昭和33年12月25日発行「北部青年団会報」第三巻第三号より

あわて作文

作文はだいっきらい。

と決めつけ、ペンもとろうとしなかったが、いざ文集発行がせまると何かしら書かなければと云う気が先に立つ。

〝どうしよう〟〝何を書こうか〟ペンをくわえたり、頭をひねる。出てこない。泉のごとく、こんこんと湧き出ずる頭が欲しくなった。「書こう」「書こう」何でもよいから。

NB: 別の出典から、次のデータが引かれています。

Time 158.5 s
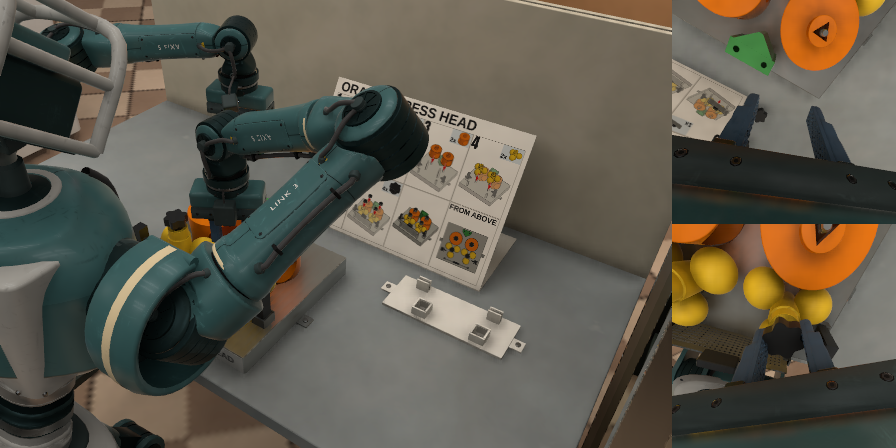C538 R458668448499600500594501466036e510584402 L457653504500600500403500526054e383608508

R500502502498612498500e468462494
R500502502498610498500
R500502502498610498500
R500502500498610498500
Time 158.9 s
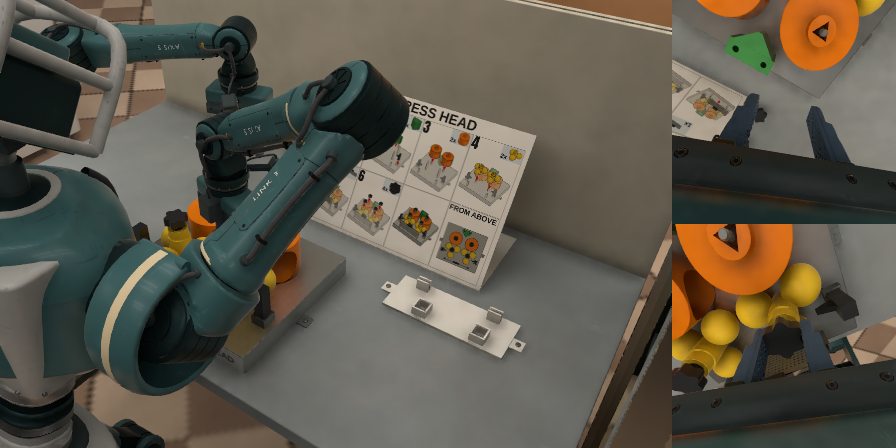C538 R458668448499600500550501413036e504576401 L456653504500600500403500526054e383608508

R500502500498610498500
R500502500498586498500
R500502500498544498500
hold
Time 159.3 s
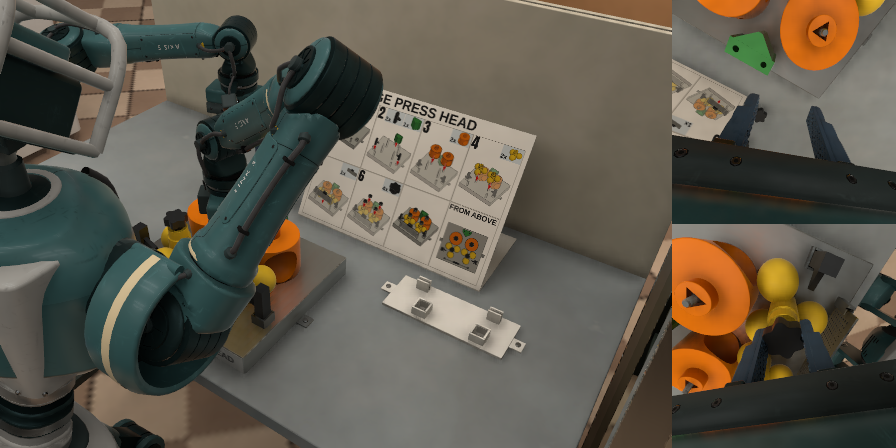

でも考えさせられる。書くと云うことは何かしら自分の思っていることや、体験したことを多くの人に知ってもらったり、主張するためのものではないのかしら(日記等は別として)、だから多くの人がそれを読んで何が書いてあるのかさっぱりわからないという事では無意味なものになってしまう様に思われる。

何時も文を綴る時にはこの様な事が私の頭の片隅に居すわりしていてペンを自由に運ばせてくれないのかもしれない?然し書き出すとあの事も書きたい、この思い出も書きとめたいと欲望が出てだんだん長くなりがちになり何が何だかさっぱりわからなくなると云うのが私の文である。

これは先にテーマをはっきりと決めて書き出すと良いのだそうですが、書くことになれていない私にとっては、今度はそのことに気を取られてペンが進まなくなり書きたいことまで書けなくなってしまうと云うのが私の現状です。

〝どうしよう〟時間が刻々と過ぎ出勤時間がせまる。夜の内に何か良き題材を選んで書いておけばよかった。眠さのあまり、一寸休んでからと思ったのがいけなかった。目が覚めた時には六時近かった〝しまった作文〟と思った時には、あとの後悔先に立たず…。